When a "Baby on Board" sticker is a little faded and beat up, you know the kid is at least a year old, and the car is safe to ram.

I’ll never forget my father’s last words to me just before he died: “Are you sure you fixed the brakes?”

I was driving and accidentally hit a crippled kid. They were still breathing, so I told them to walk it off.

Why did the rapper take the bus to the studio?

Because their car ran out of RHYME.

What is the difference between women and cars?

At least one of them retained their value after getting wrecked.

My last relationship ended because I didn’t open the car door for her. Instead, I just went to the top of the water.

What's the most embarrassing thing about locking your keys in the car outside a pregnancy care center?

Having to go inside and ask for a coat hanger.

Police officers hope you’re a criminal.

Doctors hope you get sick.

Mechanics hope you get car troubles.

But only thieves wish you prosperity.

Weird?

A man is pulled over by a police officer.

The policeman approaches the driver's door. "Is there a problem, Officer?"

The officer says, "Sir, you were speeding. Can I see your license, please?"

The driver responds, "I'd give it to you, but I don't have one."

"You don't have one?"

The man responds, "I lost it four times for drunk driving."

The officer is shocked. "I see. Can I see your vehicle registration papers, please?"

"I'm sorry, I can't do that."

The officer says, "Why not?"

"I stole this car."

The officer says, "Stole it?"

The man says, "Yes, and I killed the owner."

At this point the officer is getting irate. "You what?!"

"She's in the trunk if you want to see."

The officer looks at the man and slowly backs away to his own car and calls for backup. Within minutes, five police cars show up, surrounding the car. A senior officer slowly approaches the car, clasping his half-drawn gun.

The senior officer says, "Sir, could you step out of your vehicle, please?"

The man steps out of his vehicle. "Is there a problem, sir?"

"One of my officers told me that you have stolen this car and murdered the owner."

"Murdered the owner?"

The officer responds, "Yes, could you please open the trunk of your car, please?"

The man opens the trunk, but there is nothing there.

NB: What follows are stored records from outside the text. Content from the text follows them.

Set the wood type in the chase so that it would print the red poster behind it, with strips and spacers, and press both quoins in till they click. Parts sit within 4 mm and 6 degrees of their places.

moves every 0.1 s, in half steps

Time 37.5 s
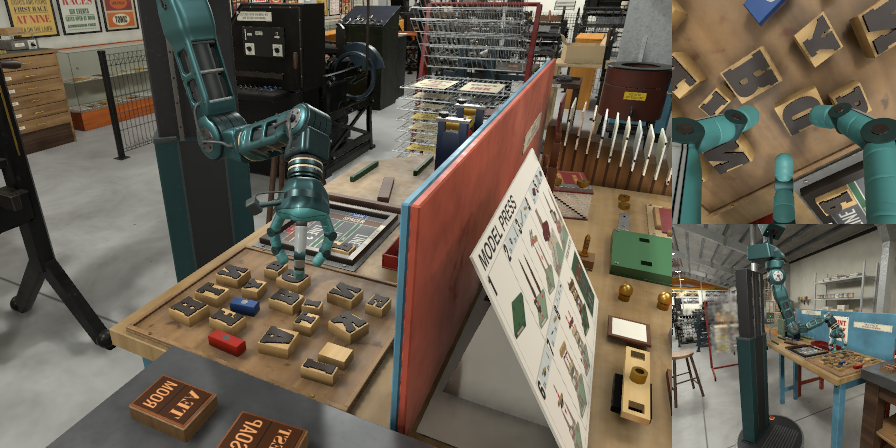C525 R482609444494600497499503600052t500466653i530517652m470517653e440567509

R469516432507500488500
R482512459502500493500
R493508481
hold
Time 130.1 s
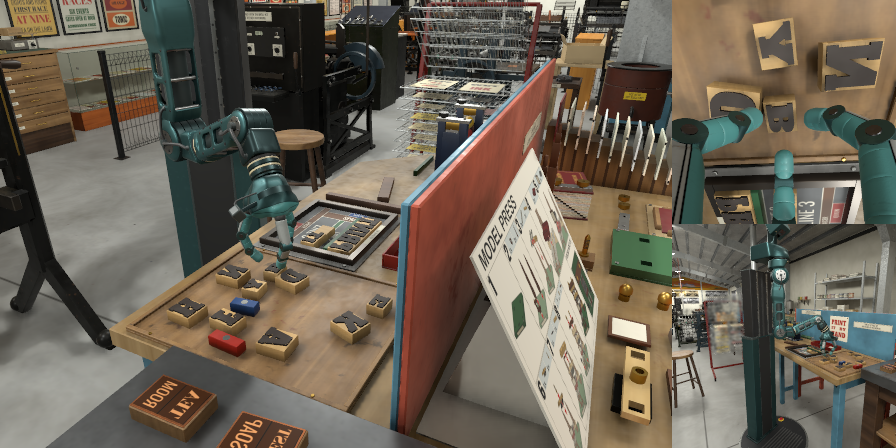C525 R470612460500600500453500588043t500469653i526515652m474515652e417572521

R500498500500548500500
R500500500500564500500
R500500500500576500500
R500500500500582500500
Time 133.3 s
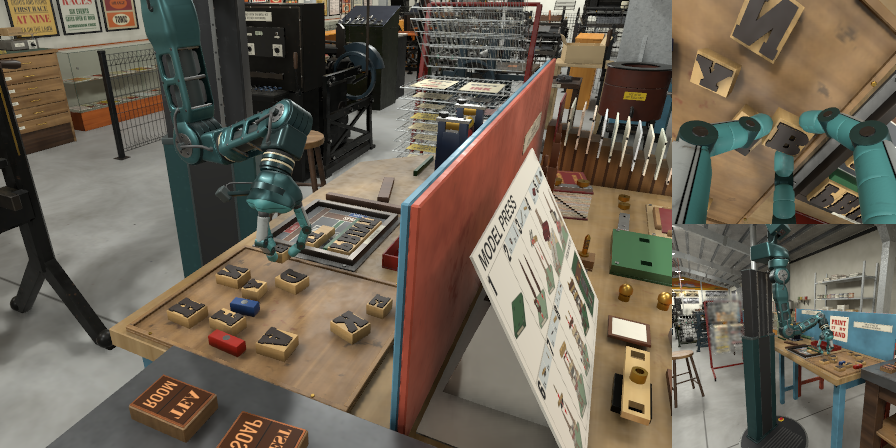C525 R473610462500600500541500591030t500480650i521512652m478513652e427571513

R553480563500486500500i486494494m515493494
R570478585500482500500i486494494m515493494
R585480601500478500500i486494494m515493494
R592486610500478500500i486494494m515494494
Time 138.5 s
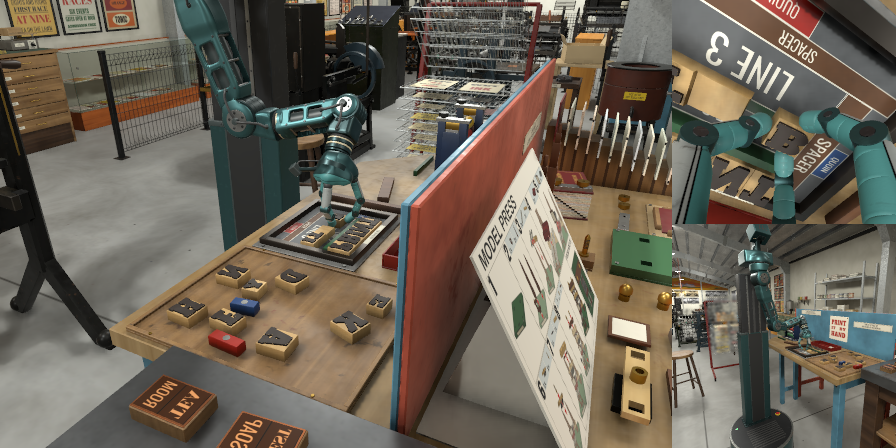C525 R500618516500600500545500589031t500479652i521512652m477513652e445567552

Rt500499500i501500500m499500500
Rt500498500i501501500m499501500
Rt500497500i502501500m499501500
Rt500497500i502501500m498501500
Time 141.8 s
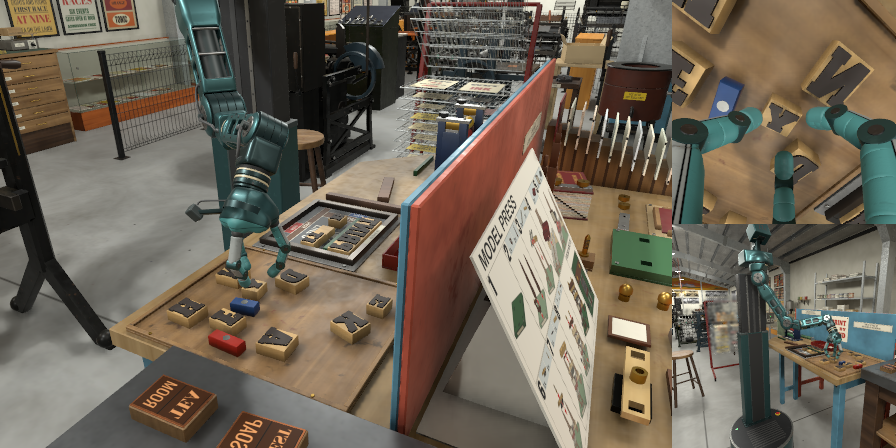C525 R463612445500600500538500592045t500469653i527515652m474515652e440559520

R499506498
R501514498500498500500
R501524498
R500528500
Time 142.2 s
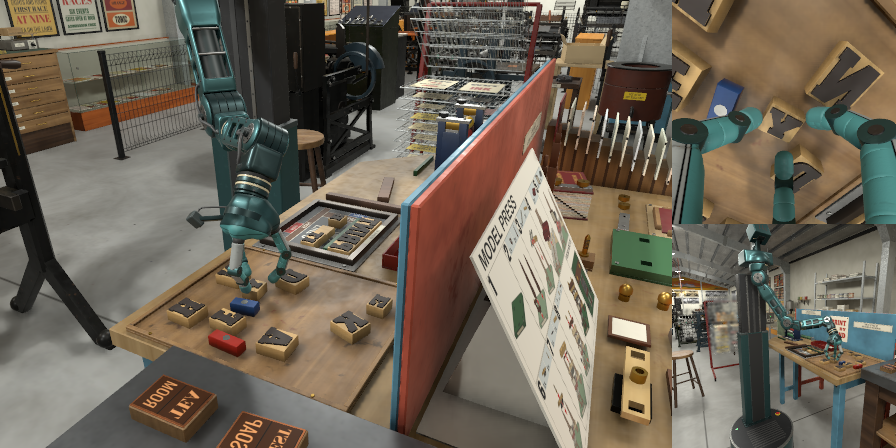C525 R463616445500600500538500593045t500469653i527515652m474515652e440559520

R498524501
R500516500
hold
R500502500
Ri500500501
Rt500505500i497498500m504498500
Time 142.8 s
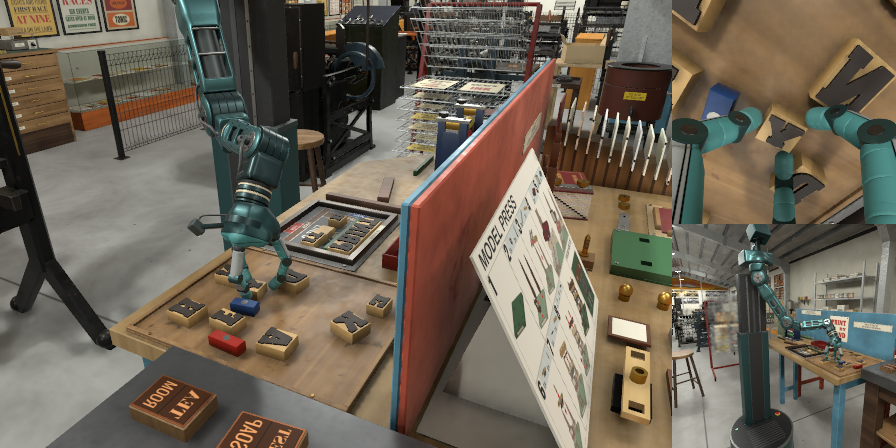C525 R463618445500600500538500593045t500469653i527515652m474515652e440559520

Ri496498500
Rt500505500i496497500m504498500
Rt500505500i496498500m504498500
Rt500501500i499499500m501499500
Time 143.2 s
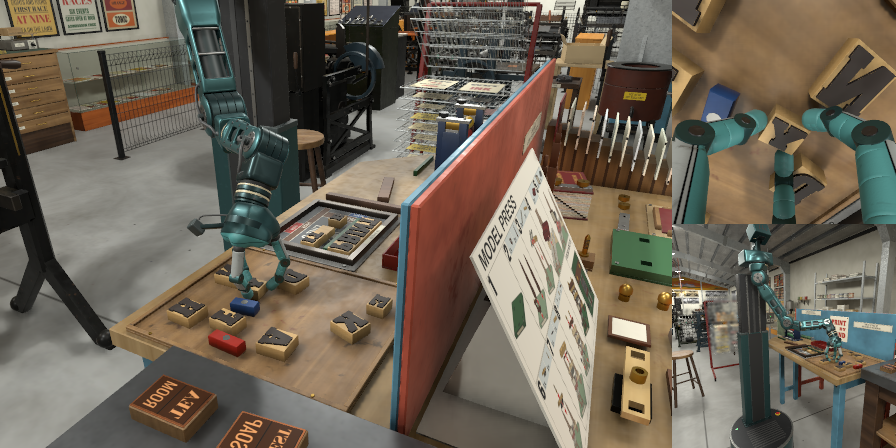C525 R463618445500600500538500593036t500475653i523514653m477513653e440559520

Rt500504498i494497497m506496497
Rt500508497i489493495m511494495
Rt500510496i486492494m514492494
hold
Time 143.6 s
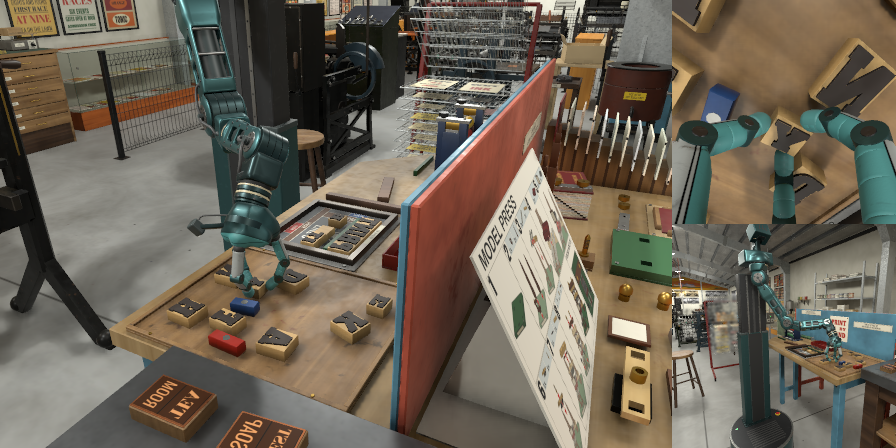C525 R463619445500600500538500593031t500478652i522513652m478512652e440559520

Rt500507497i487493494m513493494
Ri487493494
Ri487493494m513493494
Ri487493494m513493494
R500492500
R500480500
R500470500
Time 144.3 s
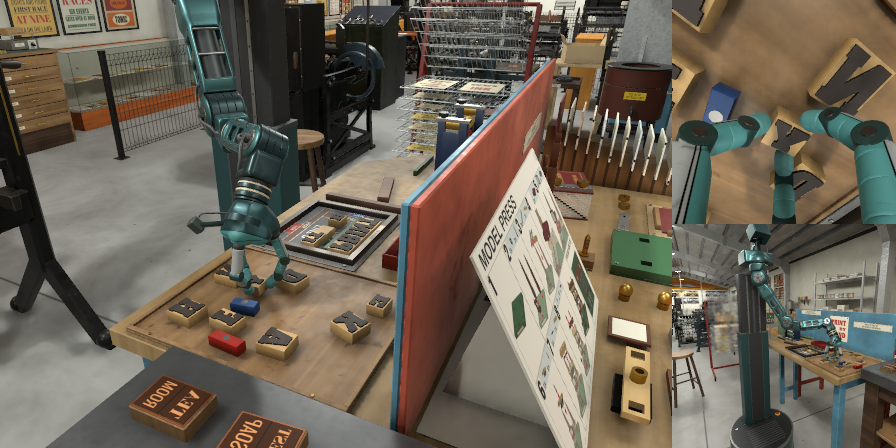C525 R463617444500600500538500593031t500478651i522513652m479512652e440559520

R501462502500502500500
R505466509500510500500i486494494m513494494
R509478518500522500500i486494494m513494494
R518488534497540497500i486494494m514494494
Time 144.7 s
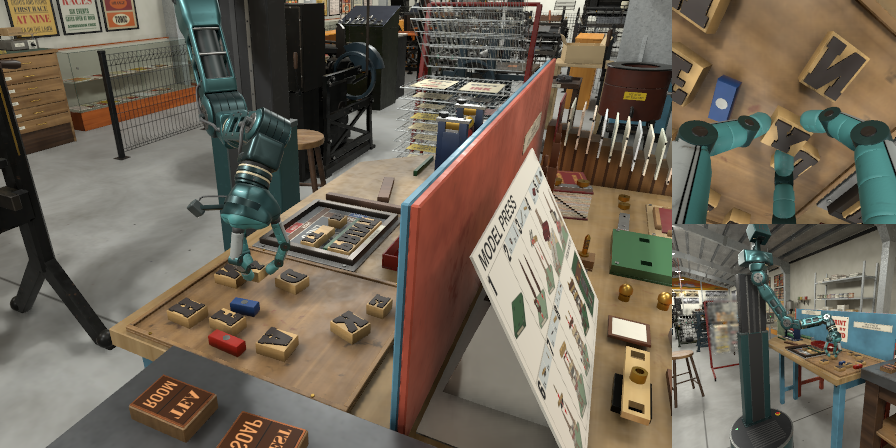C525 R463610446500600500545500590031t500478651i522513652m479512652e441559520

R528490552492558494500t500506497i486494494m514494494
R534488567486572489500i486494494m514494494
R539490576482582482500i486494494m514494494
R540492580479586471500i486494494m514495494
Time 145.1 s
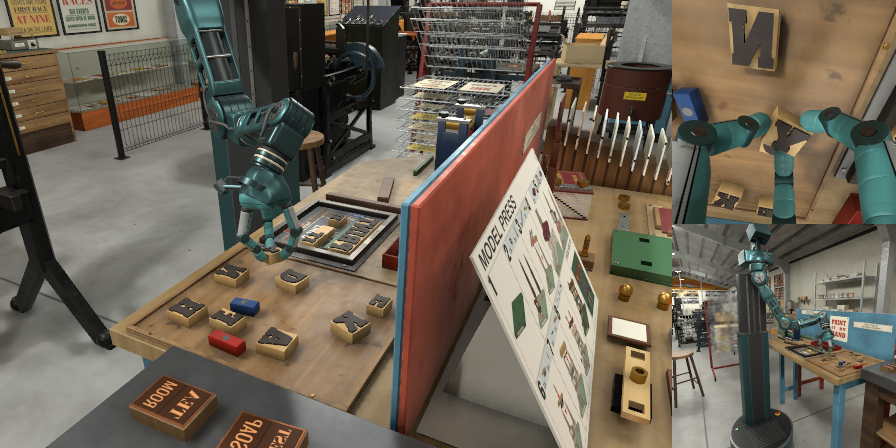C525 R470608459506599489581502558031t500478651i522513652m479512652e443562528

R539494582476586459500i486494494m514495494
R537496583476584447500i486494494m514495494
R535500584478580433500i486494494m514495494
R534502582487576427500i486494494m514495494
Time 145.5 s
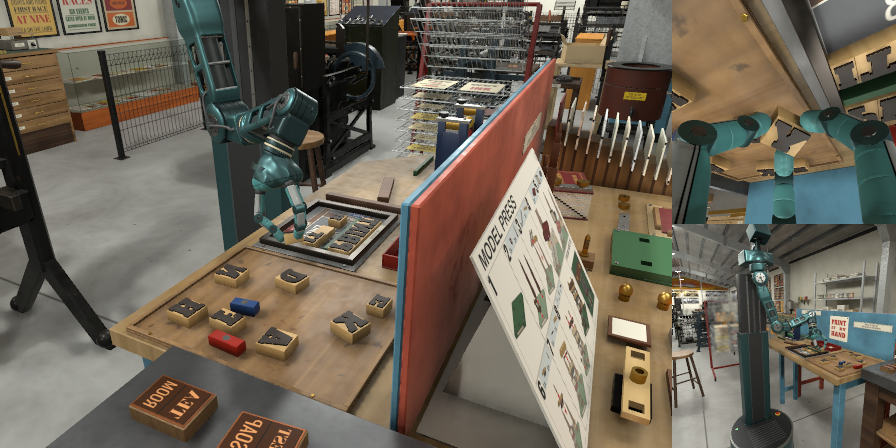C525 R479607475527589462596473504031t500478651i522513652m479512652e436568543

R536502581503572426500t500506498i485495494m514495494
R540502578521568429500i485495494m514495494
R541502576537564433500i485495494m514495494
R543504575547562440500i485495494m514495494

The officer says, "Is this your car, sir?"

The man says, "Yes," and hands over the registration papers.

The officer, understandably, is quite stunned.

"One of my officers claims that you do not have a driving license."

The man digs through his pockets, pulls out a wallet, and hands it to the officer. The officer opens the wallet and examines the license. He looks quite puzzled.

"Thank you, sir. One of my officers told me you didn't have a license, stole this car, and murdered the owner."

The man replies, "I bet you the lying bastard told you I was speeding, too!"